The WHO recommended limit for tritium is much higher (around 10 000 Bq/l), in Finland (30 000 Bq/l) - so 100 Bq/l is very conservative.
Source: Canada nuclear regulator
Nuclear power plants do not add significant amounts of tritium to the environment.
Cooling water volume and temperature
Cooling with sea water (open method)
If seawater is used to cool the second contour, then cold water is collected from the sea, it is moves through the capacitor and returns to the sea unchanged but up to about 10 degrees warmer. This temperature increase is in line with environmental requirements and its impact on the marine ecosystem is minimal and under continuous monitoring.
According to temperature measurements, the water discharged from Finland's Loviisa nuclear power plant raises the temperature of seawater by about 1-2.5 degrees Celsius within a radius of 1-2 kilometres from the discharge point.
Source: Fortum
In Estonia it is a low-capacity nuclear plant capacity, so the heat load is also lower.
| Baltic Sea water capacity: | 21 721 km³ |
| A nuclear power plant pumps from the sea: | 13 – 25 m³/s |
| The nuclear power plant returns to the sea: | as much as was pumped in |
| Temperature of the water after returning to the sea: | 6 - 10 °C above ambient temperature |
Cooling with cooling towers (closed method)
If the second contour is cooled by cooling towers, the cold water is collected from the sea. About half of the water evaporates in the cooling towers and returns to the atmosphere as pure water vapour, the other half returns to the sea.
| Baltic Sea water capacity: | 21 721 km³ |
| A nuclear power plant pumps from the sea: | 0,31 m³/s (0.14 m3/s evaporates) |
| The nuclear power plant returns to the sea: | 0,17 m³/s |
| Temperature of the water after returning to the sea: | 6 - 10 °C above ambient temperature |
Seawater-cooled nuclear plants in Estonia's vicinity
Today, there are a dozen thermal power plants around the Baltic Sea, about half of them nuclear. Continuous monitoring and assessment of cooling water impacts is part of the daily operation of nuclear power plants, as it is one of the most important environmental impacts of a plant. A good example is Website explaining the effects of cooling water from the Olkiluoto plant.
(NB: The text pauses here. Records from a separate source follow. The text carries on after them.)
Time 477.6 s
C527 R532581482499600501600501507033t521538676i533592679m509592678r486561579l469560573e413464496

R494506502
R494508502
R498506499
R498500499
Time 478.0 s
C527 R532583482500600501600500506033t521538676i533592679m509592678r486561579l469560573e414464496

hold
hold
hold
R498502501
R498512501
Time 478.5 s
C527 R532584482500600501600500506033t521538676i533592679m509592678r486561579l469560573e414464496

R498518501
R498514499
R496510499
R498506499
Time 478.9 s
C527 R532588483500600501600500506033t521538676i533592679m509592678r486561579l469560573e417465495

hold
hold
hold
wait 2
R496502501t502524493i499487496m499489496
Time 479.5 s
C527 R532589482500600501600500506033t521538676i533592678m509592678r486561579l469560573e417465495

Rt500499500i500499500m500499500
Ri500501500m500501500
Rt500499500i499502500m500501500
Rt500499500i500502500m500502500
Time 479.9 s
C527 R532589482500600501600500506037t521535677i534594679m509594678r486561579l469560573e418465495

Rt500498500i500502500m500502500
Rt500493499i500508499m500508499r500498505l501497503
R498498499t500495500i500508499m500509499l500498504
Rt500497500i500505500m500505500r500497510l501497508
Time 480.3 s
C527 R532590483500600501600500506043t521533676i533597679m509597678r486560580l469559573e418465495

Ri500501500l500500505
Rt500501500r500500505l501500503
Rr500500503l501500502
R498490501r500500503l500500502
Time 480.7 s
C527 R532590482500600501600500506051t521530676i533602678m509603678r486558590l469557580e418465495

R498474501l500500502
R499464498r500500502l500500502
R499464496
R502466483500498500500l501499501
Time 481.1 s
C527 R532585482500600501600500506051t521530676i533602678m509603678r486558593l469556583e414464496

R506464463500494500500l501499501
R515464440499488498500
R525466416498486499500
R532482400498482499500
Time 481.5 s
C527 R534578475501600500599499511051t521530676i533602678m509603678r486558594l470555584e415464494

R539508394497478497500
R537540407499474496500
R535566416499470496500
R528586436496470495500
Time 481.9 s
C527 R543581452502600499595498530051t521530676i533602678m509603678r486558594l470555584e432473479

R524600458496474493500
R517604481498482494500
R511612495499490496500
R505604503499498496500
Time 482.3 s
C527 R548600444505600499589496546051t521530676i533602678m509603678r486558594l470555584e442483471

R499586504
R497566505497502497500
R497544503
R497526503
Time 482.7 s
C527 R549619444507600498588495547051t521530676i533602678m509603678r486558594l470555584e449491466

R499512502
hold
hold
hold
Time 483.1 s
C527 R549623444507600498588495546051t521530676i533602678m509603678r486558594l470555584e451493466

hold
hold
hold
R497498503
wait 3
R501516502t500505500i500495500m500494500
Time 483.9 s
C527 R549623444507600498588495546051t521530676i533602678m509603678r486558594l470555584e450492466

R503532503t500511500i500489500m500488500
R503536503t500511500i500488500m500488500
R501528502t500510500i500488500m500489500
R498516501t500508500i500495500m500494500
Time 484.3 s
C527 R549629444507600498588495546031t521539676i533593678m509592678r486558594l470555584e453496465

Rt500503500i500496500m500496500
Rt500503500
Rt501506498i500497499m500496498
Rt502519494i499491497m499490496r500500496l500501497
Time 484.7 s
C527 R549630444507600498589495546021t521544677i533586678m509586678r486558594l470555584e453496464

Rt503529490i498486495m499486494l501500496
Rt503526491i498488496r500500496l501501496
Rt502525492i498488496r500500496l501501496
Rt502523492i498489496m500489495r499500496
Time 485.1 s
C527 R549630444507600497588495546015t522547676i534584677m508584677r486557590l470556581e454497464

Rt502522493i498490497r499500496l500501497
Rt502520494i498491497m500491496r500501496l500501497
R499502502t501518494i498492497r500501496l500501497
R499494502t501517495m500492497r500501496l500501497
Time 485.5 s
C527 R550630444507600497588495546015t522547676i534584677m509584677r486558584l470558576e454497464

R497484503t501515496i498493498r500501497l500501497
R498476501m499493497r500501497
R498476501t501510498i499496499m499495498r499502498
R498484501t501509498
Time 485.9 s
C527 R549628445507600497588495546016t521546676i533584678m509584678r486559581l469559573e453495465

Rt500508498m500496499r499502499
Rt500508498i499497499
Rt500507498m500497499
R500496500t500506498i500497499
| Reactors | Seawater use m³/second | Sea water use m³ / year |
|---|---|---|
|
Loviisa 1 and 2 |
40 m³/s |
1,323 million m³ |
|
Olkiluoto 1 |
30 m³/s |
946 million m³ |
|
Olkiluoto 2 |
30 m³/s |
946 million m³ |
|
Olkiluoto 3 |
60 m³/s |
1,890 million m³ |
Where do today's shale power plants get their cooling water from?
Narva power plants used 1,300 million m³ of cooling water from the Narva River to condense boiler steam in 2012, which is discharged back into the river at a slightly higher temperature without changing the composition of the water.
Auvere power plant uses 520 million m³ of cooling water. The water is taken from surface water intakes in the EstonianJW intake canal (the Black River canal) and the Black River. Process water and rainwater used in the production process is discharged into the Black River.